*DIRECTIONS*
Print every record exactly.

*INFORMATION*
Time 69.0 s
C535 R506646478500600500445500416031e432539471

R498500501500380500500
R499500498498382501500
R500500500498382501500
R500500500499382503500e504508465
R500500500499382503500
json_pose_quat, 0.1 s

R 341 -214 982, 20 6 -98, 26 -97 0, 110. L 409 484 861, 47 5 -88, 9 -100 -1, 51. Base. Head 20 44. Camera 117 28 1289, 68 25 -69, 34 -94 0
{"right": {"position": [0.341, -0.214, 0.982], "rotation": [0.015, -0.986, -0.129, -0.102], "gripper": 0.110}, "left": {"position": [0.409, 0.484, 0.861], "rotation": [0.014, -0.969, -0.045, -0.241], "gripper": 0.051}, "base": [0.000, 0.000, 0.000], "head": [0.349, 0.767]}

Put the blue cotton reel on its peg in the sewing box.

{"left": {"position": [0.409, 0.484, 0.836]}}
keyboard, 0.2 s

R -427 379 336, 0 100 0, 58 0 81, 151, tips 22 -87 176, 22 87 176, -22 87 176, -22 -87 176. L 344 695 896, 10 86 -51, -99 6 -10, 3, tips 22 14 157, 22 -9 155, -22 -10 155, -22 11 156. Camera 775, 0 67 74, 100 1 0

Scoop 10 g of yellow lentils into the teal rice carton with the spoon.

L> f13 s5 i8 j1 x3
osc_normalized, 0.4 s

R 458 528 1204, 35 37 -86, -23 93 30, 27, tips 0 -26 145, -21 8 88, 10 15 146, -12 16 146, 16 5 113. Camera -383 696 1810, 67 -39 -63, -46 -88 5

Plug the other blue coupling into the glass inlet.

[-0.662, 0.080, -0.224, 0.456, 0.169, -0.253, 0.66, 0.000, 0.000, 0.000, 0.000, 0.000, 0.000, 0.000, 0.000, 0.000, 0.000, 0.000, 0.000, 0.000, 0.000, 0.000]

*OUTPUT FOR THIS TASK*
Time 69.0 s
C535 R506646478500600500445500416031e432539471

R498500501500380500500
R499500498498382501500
R500500500498382501500
R500500500499382503500e504508465
R500500500499382503500
json_pose_quat, 0.1 s

R 341 -214 982, 20 6 -98, 26 -97 0, 110. L 409 484 861, 47 5 -88, 9 -100 -1, 51. Base. Head 20 44. Camera 117 28 1289, 68 25 -69, 34 -94 0
{"right": {"position": [0.341, -0.214, 0.982], "rotation": [0.015, -0.986, -0.129, -0.102], "gripper": 0.110}, "left": {"position": [0.409, 0.484, 0.861], "rotation": [0.014, -0.969, -0.045, -0.241], "gripper": 0.051}, "base": [0.000, 0.000, 0.000], "head": [0.349, 0.767]}

Put the blue cotton reel on its peg in the sewing box.

{"left": {"position": [0.409, 0.484, 0.836]}}
keyboard, 0.2 s

R -427 379 336, 0 100 0, 58 0 81, 151, tips 22 -87 176, 22 87 176, -22 87 176, -22 -87 176. L 344 695 896, 10 86 -51, -99 6 -10, 3, tips 22 14 157, 22 -9 155, -22 -10 155, -22 11 156. Camera 775, 0 67 74, 100 1 0

Scoop 10 g of yellow lentils into the teal rice carton with the spoon.

L> f13 s5 i8 j1 x3
osc_normalized, 0.4 s

R 458 528 1204, 35 37 -86, -23 93 30, 27, tips 0 -26 145, -21 8 88, 10 15 146, -12 16 146, 16 5 113. Camera -383 696 1810, 67 -39 -63, -46 -88 5

Plug the other blue coupling into the glass inlet.

[-0.662, 0.080, -0.224, 0.456, 0.169, -0.253, 0.66, 0.000, 0.000, 0.000, 0.000, 0.000, 0.000, 0.000, 0.000, 0.000, 0.000, 0.000, 0.000, 0.000, 0.000, 0.000]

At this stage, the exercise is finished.